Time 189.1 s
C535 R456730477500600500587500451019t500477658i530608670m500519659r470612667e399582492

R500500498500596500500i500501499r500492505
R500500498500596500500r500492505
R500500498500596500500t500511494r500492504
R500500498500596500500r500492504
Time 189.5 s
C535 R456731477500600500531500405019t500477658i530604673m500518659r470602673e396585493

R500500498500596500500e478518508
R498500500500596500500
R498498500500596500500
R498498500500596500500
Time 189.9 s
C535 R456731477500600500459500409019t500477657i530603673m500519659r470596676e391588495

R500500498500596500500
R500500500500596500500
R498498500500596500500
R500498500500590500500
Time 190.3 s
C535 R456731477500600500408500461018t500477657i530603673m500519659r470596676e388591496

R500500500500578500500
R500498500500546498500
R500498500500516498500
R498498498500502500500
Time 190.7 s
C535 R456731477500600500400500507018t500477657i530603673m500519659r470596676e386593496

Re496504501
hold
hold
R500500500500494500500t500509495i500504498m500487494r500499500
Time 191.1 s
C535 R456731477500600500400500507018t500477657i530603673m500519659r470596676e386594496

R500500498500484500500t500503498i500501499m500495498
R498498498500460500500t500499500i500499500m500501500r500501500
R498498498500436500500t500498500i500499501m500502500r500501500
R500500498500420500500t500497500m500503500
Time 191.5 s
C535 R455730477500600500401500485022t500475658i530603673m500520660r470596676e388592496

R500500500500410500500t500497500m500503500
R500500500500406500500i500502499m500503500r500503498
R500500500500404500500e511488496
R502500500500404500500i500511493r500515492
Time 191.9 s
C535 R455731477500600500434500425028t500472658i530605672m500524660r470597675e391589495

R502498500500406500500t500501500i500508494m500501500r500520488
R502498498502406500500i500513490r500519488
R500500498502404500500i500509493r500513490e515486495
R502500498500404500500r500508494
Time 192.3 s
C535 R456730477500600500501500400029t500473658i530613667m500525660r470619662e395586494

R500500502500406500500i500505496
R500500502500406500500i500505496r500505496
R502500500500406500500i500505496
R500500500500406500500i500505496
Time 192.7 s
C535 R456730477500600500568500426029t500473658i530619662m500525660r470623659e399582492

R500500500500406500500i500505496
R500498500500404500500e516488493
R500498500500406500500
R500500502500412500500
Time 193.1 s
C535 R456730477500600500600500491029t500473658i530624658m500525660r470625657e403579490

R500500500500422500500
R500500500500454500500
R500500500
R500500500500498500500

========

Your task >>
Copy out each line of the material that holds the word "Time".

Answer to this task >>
Time 189.1 s
Time 189.5 s
Time 189.9 s
Time 190.3 s
Time 190.7 s
Time 191.1 s
Time 191.5 s
Time 191.9 s
Time 192.3 s
Time 192.7 s
Time 193.1 s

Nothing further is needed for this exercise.